Après qu’Alejandro Jodorowsky n’ait pas réussi à faire décoller sa version et que David Lynch ait désavoué sa version lorsqu’elle a été massacrée par le studio, Denis Villeneuve est le dernier cinéaste visionnaire à avoir osé apporter celle de Frank Herbert. Dune au grand écran. L’opus de science-fiction époustouflant d’Herbert a été considéré comme « inadaptable » pendant des décennies, mais ce chef-d’œuvre de 156 minutes basé sur la première moitié du roman lui a finalement rendu justice.
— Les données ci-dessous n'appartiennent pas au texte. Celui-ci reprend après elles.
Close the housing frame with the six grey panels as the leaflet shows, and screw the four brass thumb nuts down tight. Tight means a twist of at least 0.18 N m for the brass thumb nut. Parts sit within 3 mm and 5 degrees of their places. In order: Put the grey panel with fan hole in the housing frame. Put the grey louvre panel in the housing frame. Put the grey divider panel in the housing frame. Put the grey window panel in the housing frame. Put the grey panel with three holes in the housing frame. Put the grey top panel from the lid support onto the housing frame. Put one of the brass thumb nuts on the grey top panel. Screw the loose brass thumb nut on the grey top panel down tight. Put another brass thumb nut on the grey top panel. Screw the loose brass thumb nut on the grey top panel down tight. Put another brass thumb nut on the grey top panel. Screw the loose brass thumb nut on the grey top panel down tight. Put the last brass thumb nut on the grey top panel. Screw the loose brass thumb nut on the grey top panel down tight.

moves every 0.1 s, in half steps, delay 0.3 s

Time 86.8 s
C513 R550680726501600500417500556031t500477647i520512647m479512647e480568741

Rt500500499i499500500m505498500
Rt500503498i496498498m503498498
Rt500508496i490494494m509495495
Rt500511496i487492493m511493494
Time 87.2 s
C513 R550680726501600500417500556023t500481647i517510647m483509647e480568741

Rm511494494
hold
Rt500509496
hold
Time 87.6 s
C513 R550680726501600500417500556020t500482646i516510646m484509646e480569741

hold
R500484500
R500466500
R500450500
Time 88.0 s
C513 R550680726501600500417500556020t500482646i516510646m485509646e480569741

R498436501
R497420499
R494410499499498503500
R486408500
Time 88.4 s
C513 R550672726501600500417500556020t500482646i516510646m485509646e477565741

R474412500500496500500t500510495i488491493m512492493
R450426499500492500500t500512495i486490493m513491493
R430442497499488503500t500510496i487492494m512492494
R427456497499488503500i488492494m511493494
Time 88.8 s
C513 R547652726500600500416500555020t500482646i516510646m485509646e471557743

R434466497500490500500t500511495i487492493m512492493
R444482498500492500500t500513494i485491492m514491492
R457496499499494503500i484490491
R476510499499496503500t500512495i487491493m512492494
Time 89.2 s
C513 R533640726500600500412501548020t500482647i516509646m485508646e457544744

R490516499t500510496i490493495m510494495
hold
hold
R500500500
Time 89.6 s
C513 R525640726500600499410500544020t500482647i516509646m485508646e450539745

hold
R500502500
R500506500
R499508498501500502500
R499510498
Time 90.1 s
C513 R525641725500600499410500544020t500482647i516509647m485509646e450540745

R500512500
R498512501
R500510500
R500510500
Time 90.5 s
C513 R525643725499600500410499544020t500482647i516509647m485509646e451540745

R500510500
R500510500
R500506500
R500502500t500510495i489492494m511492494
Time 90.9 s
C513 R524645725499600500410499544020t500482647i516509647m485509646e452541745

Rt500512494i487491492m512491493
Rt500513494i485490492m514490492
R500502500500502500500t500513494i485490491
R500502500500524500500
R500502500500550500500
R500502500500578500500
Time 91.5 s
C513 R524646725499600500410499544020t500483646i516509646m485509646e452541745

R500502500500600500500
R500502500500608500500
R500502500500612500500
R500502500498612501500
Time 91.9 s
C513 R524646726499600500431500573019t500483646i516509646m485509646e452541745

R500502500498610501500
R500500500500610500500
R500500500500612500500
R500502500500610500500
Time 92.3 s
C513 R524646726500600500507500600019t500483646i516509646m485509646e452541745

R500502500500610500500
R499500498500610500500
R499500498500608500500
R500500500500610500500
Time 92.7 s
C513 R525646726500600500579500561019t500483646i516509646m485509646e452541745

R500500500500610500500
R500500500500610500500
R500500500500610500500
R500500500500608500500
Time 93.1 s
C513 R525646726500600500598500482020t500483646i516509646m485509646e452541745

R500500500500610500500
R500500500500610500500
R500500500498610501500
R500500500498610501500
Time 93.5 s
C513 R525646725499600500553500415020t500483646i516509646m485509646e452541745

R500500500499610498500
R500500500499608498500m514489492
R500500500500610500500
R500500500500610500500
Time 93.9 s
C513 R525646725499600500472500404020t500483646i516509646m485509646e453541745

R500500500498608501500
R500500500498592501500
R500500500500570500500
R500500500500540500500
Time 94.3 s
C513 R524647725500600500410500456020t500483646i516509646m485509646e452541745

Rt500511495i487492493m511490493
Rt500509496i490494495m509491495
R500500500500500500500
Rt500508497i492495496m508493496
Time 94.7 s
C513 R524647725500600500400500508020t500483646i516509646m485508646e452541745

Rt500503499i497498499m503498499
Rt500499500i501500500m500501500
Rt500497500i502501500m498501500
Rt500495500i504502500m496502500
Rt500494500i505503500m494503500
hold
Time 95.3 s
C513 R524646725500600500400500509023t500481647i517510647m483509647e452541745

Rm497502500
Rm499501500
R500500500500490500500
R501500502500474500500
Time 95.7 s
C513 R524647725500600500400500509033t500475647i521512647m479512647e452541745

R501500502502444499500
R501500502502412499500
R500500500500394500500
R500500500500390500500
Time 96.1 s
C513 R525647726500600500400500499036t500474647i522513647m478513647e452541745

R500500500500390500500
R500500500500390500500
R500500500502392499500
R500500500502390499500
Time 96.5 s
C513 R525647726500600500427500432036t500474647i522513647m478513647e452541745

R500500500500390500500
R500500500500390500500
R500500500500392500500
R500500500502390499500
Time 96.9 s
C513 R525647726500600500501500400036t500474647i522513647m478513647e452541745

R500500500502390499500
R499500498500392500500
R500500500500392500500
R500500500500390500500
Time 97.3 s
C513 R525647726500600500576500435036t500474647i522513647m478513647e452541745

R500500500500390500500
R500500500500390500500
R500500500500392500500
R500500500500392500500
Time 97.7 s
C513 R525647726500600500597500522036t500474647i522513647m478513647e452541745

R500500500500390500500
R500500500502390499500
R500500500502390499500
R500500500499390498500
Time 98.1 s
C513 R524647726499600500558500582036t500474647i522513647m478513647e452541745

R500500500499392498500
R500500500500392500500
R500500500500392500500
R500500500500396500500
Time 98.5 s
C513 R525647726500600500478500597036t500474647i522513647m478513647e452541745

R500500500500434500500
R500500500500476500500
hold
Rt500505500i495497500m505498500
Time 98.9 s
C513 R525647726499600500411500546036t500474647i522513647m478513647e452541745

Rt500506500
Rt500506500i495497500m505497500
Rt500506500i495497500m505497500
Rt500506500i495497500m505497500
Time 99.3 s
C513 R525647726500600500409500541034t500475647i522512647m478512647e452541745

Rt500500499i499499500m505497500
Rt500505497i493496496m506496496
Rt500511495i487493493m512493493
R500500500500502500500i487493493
Villeneuve a une compréhension profonde des mondes évoqués par Herbert, des subtilités de son histoire et des thèmes complexes en jeu. Dans sa capacité à mettre en place un grand récit et à établir un univers fictif compliqué, Dune est similaire à celui de Peter Jackson Le Seigneur des Anneaux : La Communauté du Roi. Tout comme le film de Jackson, également adapté d’un classique littéraire longtemps considéré comme infilmable, le film de Villeneuve fonctionne comme le premier chapitre d’une histoire plus vaste et constitue à lui seul une épopée époustouflante.
Depuis qu’il est passé de son Canada natal au cinéma hollywoodien à gros budget, Villeneuve s’est taillé la réputation d’entreprendre et de réussir des projets extrêmement risqués. Arrivée était un film d’invasion extraterrestre sans une seule scène d’action et sa tournure finale a brisé le cœur du public du monde entier. Coureur de lames 2049 était la suite tardive d’un classique de science-fiction très apprécié et, malgré son échec commercial, il a réussi à satisfaire les fans de l’original. Avec Dune, Villeneuve l’a encore fait, adaptant une histoire lourde et à grande échelle avec soin, concentration et précision. Comme les précédents efforts de science-fiction du réalisateur, Dune se lance avec des ambitions vertigineuses et parvient à aller au-delà de ces ambitions.
Il y a beaucoup de construction du monde à mettre en place ici – une drogue hallucinogène qui permet un voyage spatial plus rapide que la lumière, les vers des sables géants qui se cachent sous les dunes d’Arrakis, les différentes maisons qui fonctionnent sous le règne de l’empereur, etc. – mais c’est jamais écrasant, parce que Villeneuve l’intègre habilement dans l’intrigue, et cela ne devient jamais ennuyeux, car chaque configuration a un gain. Contrairement à de nombreuses adaptations de franchises bien-aimées, Dune ne vise pas à aliéner les non-fans. Il a tout ce que les fans purs et durs obsédés par la série de livres d’Herbert pourraient demander à une adaptation cinématographique, mais il est tout aussi accessible aux téléspectateurs qui n’en ont jamais entendu parler. Dune avant.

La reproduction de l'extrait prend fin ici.